I don’t have terribly strong opinions about these choices (I’m pretty happy with ggplot2’s theme_bw()). But some prefer Edward Tufte’s approach of maximizing the “Data/Ink Ratio”- that is, dropping borders, grids, and axis lines. This can be achieved with theme_tufte:

library(ggthemes)

d %>%
  mutate(Task = reorder(Task, Percentage, function(e) e[1])) %>%
  ggplot(aes(Hours, Percentage)) +
  geom_bar(stat = "identity") +
  facet_wrap(~Task) +
  geom_text(aes(label = paste0(Percentage, "%"), y = Percentage),
            vjust = 1.4, size = 5, color = "white") +
  theme_tufte() +
  theme(axis.text.x = element_text(angle = 90,  hjust = 1))

center

Some people take this philosophy even further, and drop the y-axis altogether (since we do already have those percentages annotated on the bars).

library(ggthemes)

d %>%
  mutate(Task = reorder(Task, Percentage, function(e) e[1])) %>%
  ggplot(aes(Hours, Percentage)) +
  geom_bar(stat = "identity") +
  facet_wrap(~Task) +
  geom_text(aes(label = paste0(Percentage, "%"), y = Percentage),
            vjust = 1.4, size = 5, color = "white") +
  theme_tufte() +
  theme(axis.text.x = element_text(angle = 90,  hjust = 1),
        axis.ticks = element_blank(),
        axis.text.y = element_blank()) +
  ylab("")

center

(See here for an animated version of this “Less is more” philosophy).

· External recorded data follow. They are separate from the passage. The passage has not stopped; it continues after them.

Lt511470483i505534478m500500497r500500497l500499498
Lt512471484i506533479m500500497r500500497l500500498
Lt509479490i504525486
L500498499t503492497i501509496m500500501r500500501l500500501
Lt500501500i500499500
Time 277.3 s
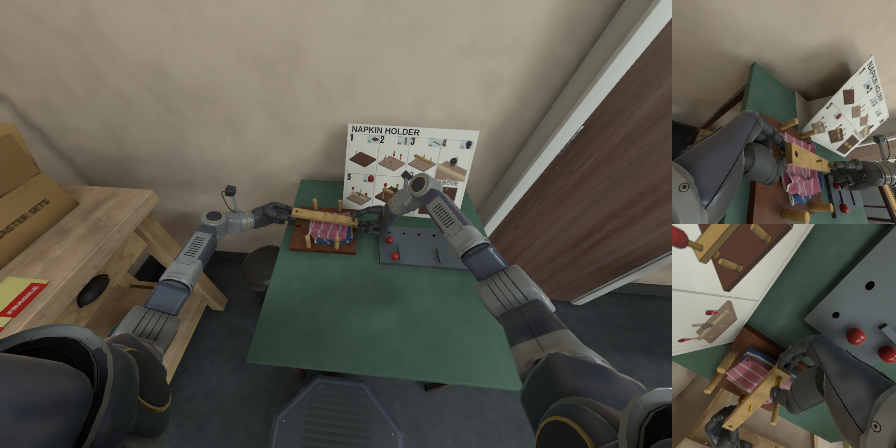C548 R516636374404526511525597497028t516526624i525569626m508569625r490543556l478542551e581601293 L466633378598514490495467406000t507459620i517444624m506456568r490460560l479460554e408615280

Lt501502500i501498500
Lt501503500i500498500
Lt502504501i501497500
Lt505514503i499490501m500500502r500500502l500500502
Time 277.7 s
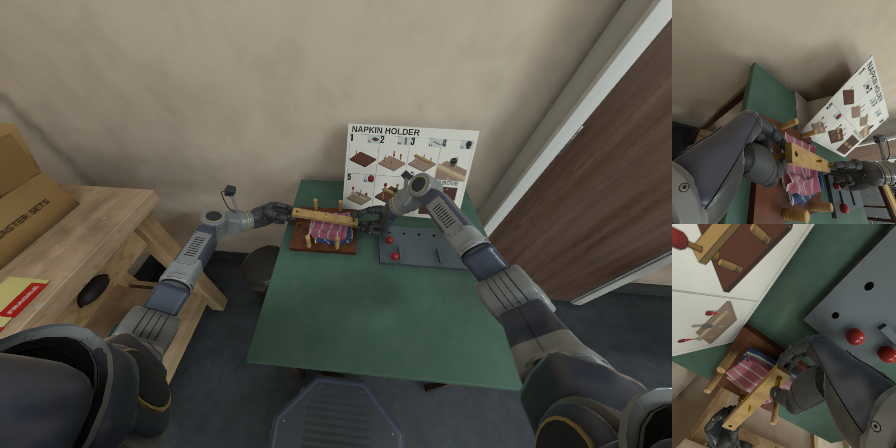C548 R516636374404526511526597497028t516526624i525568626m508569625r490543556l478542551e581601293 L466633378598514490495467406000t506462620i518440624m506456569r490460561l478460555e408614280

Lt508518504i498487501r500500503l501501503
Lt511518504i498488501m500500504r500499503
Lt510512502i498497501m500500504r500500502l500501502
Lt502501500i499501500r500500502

So take a look at the two versions:

center

Which communicates more to you? And can you think of a plot that communicates this data even more clearly?

Postscript: How would I do this in base R plotting?

I wouldn’t.

Footnotes

  1. Why did I choose to represent it in this “gathered” format, rather than one row per task and one column per hour? Because using tidy data makes it easier to plot!

  2. This isn’t actually going to tell us which tasks data scientists spend the most time on: we should do some kind of weighted measure to estimate the mean. But for visualization purposes this is enough.